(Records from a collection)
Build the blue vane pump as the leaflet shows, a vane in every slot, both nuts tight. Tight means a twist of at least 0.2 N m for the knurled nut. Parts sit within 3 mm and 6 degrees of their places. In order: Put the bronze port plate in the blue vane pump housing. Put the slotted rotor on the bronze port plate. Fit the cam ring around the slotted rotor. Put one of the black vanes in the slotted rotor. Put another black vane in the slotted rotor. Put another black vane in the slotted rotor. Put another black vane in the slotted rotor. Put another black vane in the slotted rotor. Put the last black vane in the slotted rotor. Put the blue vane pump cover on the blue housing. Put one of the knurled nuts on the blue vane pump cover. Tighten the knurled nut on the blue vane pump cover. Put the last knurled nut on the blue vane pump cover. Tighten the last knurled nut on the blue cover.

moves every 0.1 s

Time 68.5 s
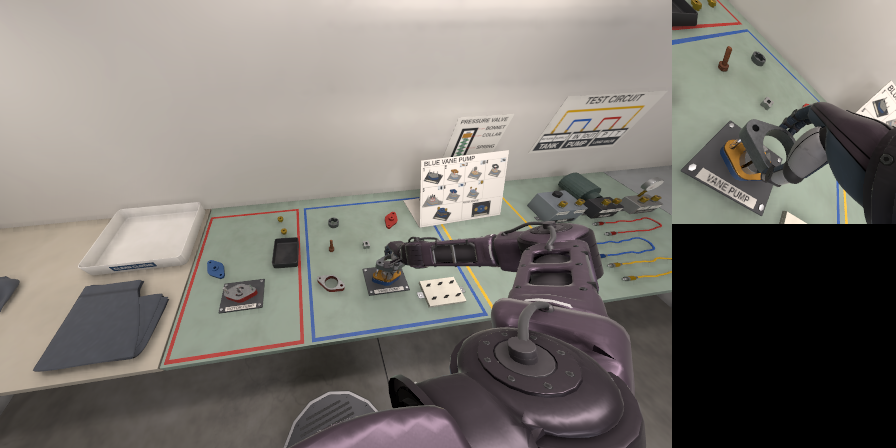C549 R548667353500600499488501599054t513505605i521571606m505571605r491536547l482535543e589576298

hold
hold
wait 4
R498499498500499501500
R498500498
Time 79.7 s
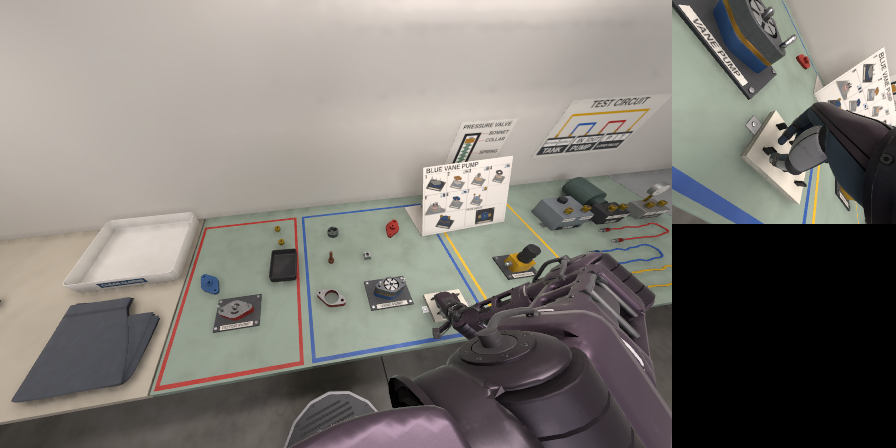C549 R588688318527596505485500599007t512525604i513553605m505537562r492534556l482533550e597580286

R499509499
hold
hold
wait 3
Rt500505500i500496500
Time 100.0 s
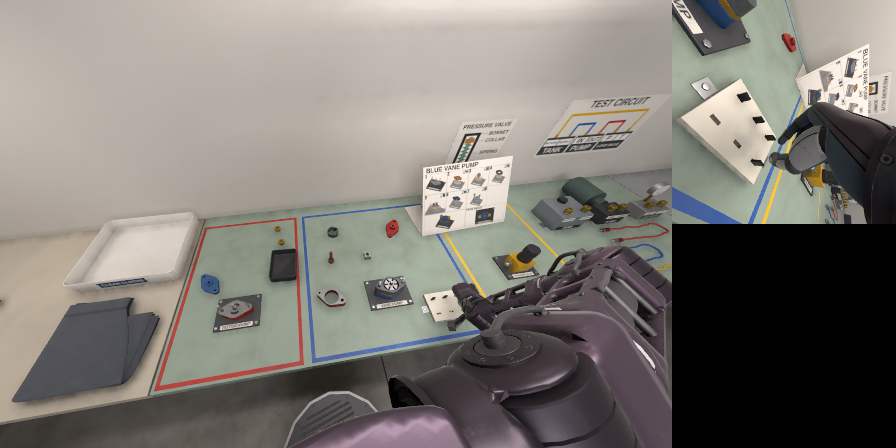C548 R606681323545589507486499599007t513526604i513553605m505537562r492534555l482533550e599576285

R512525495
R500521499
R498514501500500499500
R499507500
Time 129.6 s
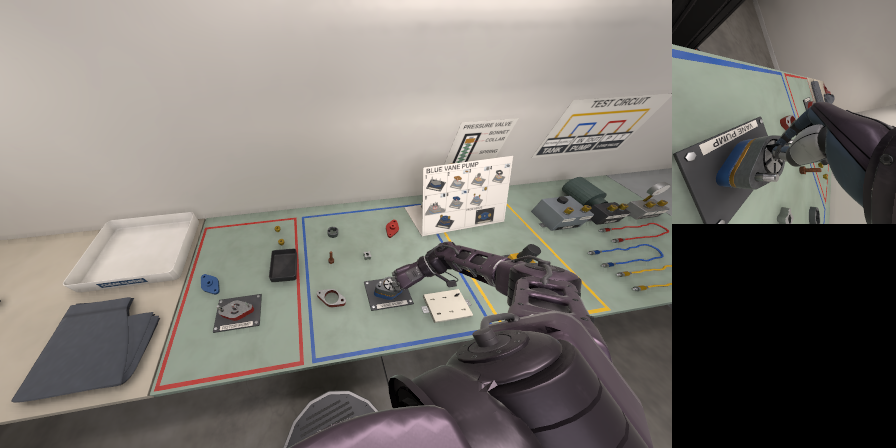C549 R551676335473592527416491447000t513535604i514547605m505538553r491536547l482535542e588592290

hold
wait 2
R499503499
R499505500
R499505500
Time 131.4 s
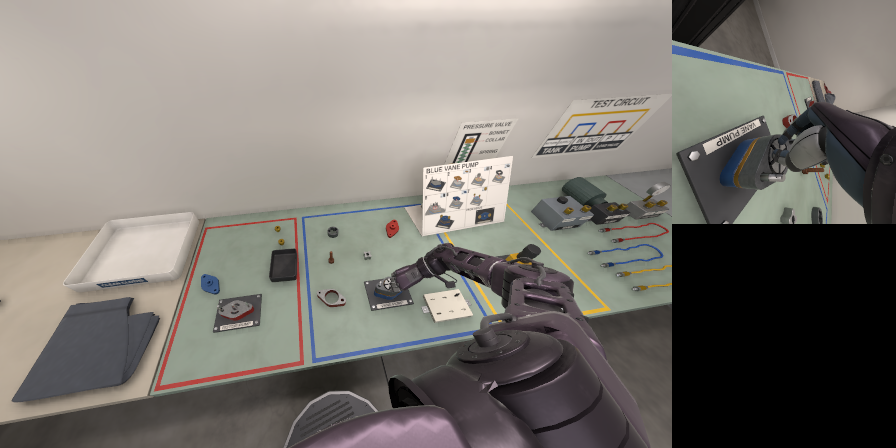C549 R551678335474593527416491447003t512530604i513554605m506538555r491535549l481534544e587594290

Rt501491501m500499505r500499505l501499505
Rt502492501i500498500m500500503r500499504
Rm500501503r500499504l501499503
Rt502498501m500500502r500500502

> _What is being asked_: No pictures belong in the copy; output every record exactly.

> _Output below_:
Build the blue vane pump as the leaflet shows, a vane in every slot, both nuts tight. Tight means a twist of at least 0.2 N m for the knurled nut. Parts sit within 3 mm and 6 degrees of their places. In order: Put the bronze port plate in the blue vane pump housing. Put the slotted rotor on the bronze port plate. Fit the cam ring around the slotted rotor. Put one of the black vanes in the slotted rotor. Put another black vane in the slotted rotor. Put another black vane in the slotted rotor. Put another black vane in the slotted rotor. Put another black vane in the slotted rotor. Put the last black vane in the slotted rotor. Put the blue vane pump cover on the blue housing. Put one of the knurled nuts on the blue vane pump cover. Tighten the knurled nut on the blue vane pump cover. Put the last knurled nut on the blue vane pump cover. Tighten the last knurled nut on the blue cover.

moves every 0.1 s

Time 68.5 s
C549 R548667353500600499488501599054t513505605i521571606m505571605r491536547l482535543e589576298

hold
hold
wait 4
R498499498500499501500
R498500498
Time 79.7 s
C549 R588688318527596505485500599007t512525604i513553605m505537562r492534556l482533550e597580286

R499509499
hold
hold
wait 3
Rt500505500i500496500
Time 100.0 s
C548 R606681323545589507486499599007t513526604i513553605m505537562r492534555l482533550e599576285

R512525495
R500521499
R498514501500500499500
R499507500
Time 129.6 s
C549 R551676335473592527416491447000t513535604i514547605m505538553r491536547l482535542e588592290

hold
wait 2
R499503499
R499505500
R499505500
Time 131.4 s
C549 R551678335474593527416491447003t512530604i513554605m506538555r491535549l481534544e587594290

Rt501491501m500499505r500499505l501499505
Rt502492501i500498500m500500503r500499504
Rm500501503r500499504l501499503
Rt502498501m500500502r500500502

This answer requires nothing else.